Invariants Generated

1. V3Vault.sol

   1. Collateral factors for tokens must be less than or equal to MAX_COLLATERAL_FACTOR_X32.

   2. Reserve factor must be less than Q32.

   3. Liquidation penalty must be between MIN_LIQUIDATION_PENALTY_X32 and MAX_LIQUIDATION_PENALTY_X32.

   4. Reserve protection factor must be greater than or equal to MIN_RESERVE_PROTECTION_FACTOR_X32.

   5. Daily increase limits must be less than the respective MAX_DAILY_LIMIT constants.

   6. Interest rates returned from the rate model must be non-negative.

   7. Total debt shares can never exceed the theoretical backing from collateral.

   8. Collateral value used for any single token cannot exceed its configured limit factor.

   9. Withdrawals cannot exceed a user's balance, pending approvals, or total availability.

   10. Repays and borrows cannot cause a loan's debt to become negative.

   11. Liquidation penalties must leave sufficient value for the liquidator.

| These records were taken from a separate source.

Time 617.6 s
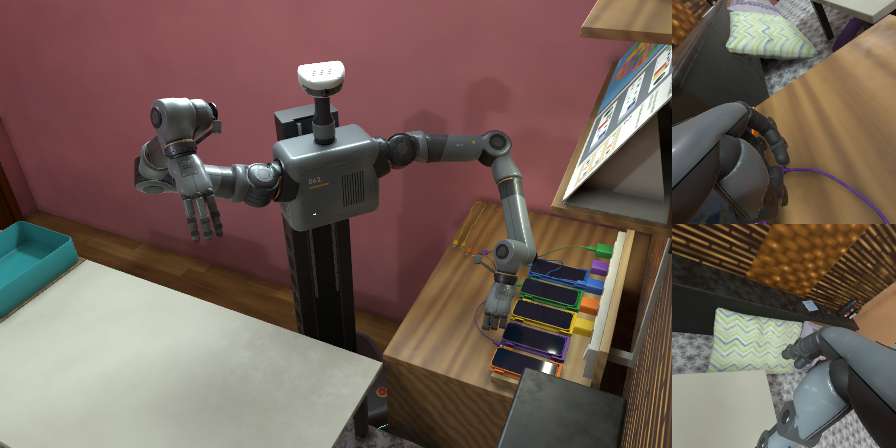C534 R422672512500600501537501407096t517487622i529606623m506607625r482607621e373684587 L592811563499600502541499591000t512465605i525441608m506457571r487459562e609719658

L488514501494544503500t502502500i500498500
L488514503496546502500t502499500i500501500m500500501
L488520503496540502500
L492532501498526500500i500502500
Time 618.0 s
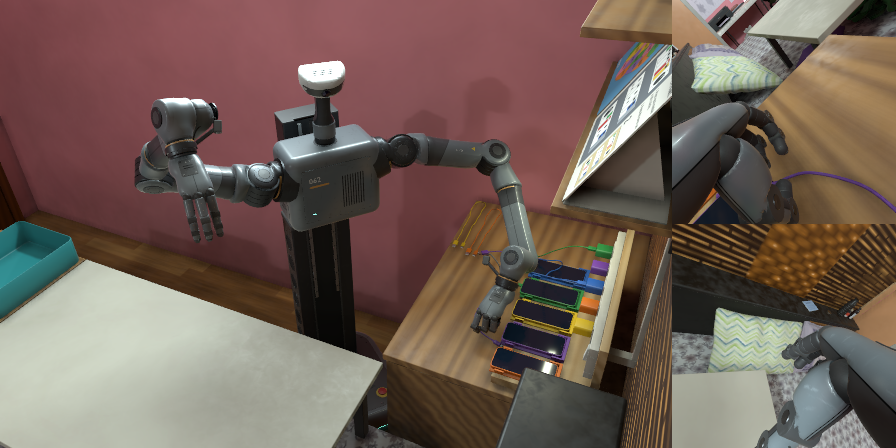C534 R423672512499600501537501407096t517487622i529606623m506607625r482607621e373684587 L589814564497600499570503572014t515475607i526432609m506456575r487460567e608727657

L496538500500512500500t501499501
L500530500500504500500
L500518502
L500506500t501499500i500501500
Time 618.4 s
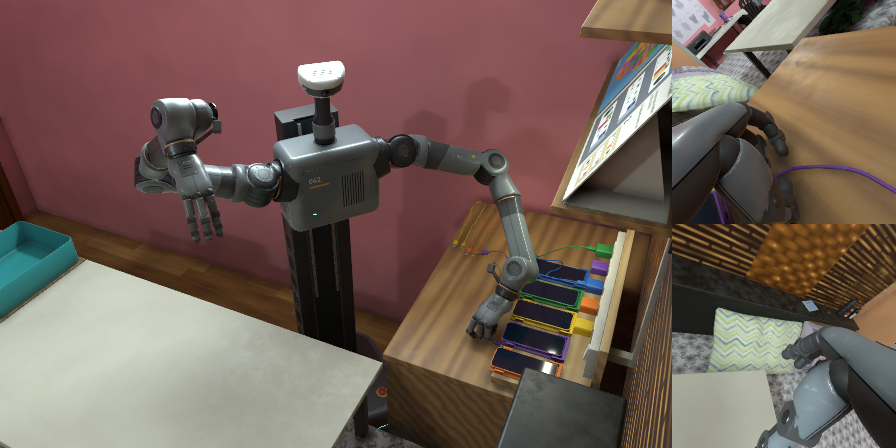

   12. Reserve amounts withdrawn respect the protection factor threshold.

   13. Owned token counts are consistent with the mapping indexes.

2. V3Oracle.sol

   1. feedConfigs mapping should only contain valid configurations:

      • TokenConfig.feed should be a valid Chainlink aggregator address.
      • TokenConfig.maxFeedAge should be a reasonable value to ensure the Chainlink price is not stale.
      • TokenConfig.pool should be a valid Uniswap V3 pool address with the correct token pair.
      • TokenConfig.twapSeconds should be a reasonable value for the TWAP calculation.
      • TokenConfig.mode should be a valid mode (not NOT_SET).
      • TokenConfig.maxDifference should be greater than or equal to MIN_PRICE_DIFFERENCE.

   2. The maxPoolPriceDifference should always be greater than or equal to MIN_PRICE_DIFFERENCE.

   3. The emergencyAdmin address should be a valid Ethereum address when set.

   4. The referenceToken and chainlinkReferenceToken should be valid ERC20 token addresses.

   5. For any token configured with Mode.CHAINLINK_TWAP_VERIFY or Mode.TWAP_CHAINLINK_VERIFY, the price difference between the Chainlink oracle and the TWAP oracle should not exceed TokenConfig.maxDifference.

   6. The getValue function should revert if:

      • The position tokenId is invalid or doesn't exist.
      • Any of the involved tokens (token0, token1, or the requested token) are not configured in the feedConfigs mapping.
      • The derived pool price difference exceeds the maxPoolPriceDifference.

   7. The getPositionBreakdown function should return the correct token0, token1, fee tier, liquidity, current amounts, and uncollected fees for a valid position tokenId.

   8. The _getReferenceTokenPriceX96 function should return the correct price for the given token based on the configured mode, and the Chainlink and TWAP oracles should be used as specified by the mode.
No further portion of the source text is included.